Dark and cool bedroom
Bedroom dark and cool, every night. Blackout curtains or eye mask, thermostat at 17–19°C.

Run a 30-day cycle with dark and cool bedroom.
The Cycle Planner walks you through six steps and gives you a clean plan to start from. We'll prefill the habit, the suggested length, and a starter exit condition.
Plan a cycle with this habit
The two physical variables that matter most for sleep depth are darkness and temperature. Most bedrooms get neither right by default. Light leaks through curtains, the radiator runs into the night, and the body sleeps shallower than it could without ever knowing why. The fix is more setup than habit, but it earns a place because the setup itself is the work.
What it looks like
Once, do the setup:
- Darkness: blackout curtains or a quality eye mask. The bedroom should be dark enough that you can’t see your hand in front of your face once your eyes adjust.
- Temperature: 17–19°C is the sleep-research consensus for most adults. Set the heating to drop overnight. Open a window in summer, or run a fan.
- Sound: earplugs or a white-noise machine if there’s intrusive noise.
Then nightly: confirm the setup is in place. Curtains drawn, thermostat down, mask if needed.
Why it works
The body’s sleep architecture responds measurably to both variables. Darkness signals melatonin release; light suppresses it. Cool temperature accelerates the core temperature drop that initiates deep sleep. Get both right and the same hours of sleep produce more recovery.
The compounding effect across thirty days isn’t subtle. Most people who fix the bedroom environment report the biggest single sleep improvement they’ve experienced, bigger than caffeine timing, bedtime consistency, or any other variable. The room is doing more work than people give it credit for.
Common pitfalls
The first pitfall is half-measures. Curtains that “block most light” are still leaking enough to suppress melatonin. Either commit fully or accept the cost.

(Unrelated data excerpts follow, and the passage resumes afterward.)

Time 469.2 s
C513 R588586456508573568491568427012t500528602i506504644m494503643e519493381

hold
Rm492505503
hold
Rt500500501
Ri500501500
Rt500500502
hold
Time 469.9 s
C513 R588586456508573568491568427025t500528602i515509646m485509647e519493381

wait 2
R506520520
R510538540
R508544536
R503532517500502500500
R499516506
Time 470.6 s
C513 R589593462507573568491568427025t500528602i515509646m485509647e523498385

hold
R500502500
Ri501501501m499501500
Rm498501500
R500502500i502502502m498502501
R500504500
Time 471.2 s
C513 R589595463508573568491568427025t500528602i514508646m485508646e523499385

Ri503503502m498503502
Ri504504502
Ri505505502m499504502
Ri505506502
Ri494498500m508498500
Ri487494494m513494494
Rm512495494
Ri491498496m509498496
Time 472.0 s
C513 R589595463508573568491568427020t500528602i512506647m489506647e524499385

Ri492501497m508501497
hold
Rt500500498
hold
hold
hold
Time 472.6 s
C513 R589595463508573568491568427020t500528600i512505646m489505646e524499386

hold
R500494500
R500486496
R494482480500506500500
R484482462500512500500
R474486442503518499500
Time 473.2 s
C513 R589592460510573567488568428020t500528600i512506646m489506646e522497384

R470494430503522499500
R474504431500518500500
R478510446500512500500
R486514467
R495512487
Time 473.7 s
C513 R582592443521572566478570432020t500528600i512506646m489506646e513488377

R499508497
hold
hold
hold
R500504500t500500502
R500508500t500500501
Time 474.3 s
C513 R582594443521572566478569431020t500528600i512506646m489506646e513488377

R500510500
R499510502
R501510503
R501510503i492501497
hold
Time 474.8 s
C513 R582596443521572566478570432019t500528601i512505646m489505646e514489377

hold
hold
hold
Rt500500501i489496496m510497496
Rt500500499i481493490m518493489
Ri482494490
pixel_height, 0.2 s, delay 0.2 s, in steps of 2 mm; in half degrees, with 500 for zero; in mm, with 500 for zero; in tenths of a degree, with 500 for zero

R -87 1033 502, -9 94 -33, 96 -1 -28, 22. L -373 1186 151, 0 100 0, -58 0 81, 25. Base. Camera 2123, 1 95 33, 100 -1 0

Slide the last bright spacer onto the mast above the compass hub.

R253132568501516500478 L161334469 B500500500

The second is overcooling. Below 16°C, sleep quality starts declining again. The window is narrow.
The third is letting the setup degrade. Curtains pinned half-open, thermostat reset by someone else, the conditions need to hold every night for the habit to land.
A 30-day cycle suggestion
Thirty days. Success criteria: at least 28 nights with bedroom dark and 17–19°C.
Exit condition: when the conditions hold by default rather than active management, and sleep depth has visibly improved.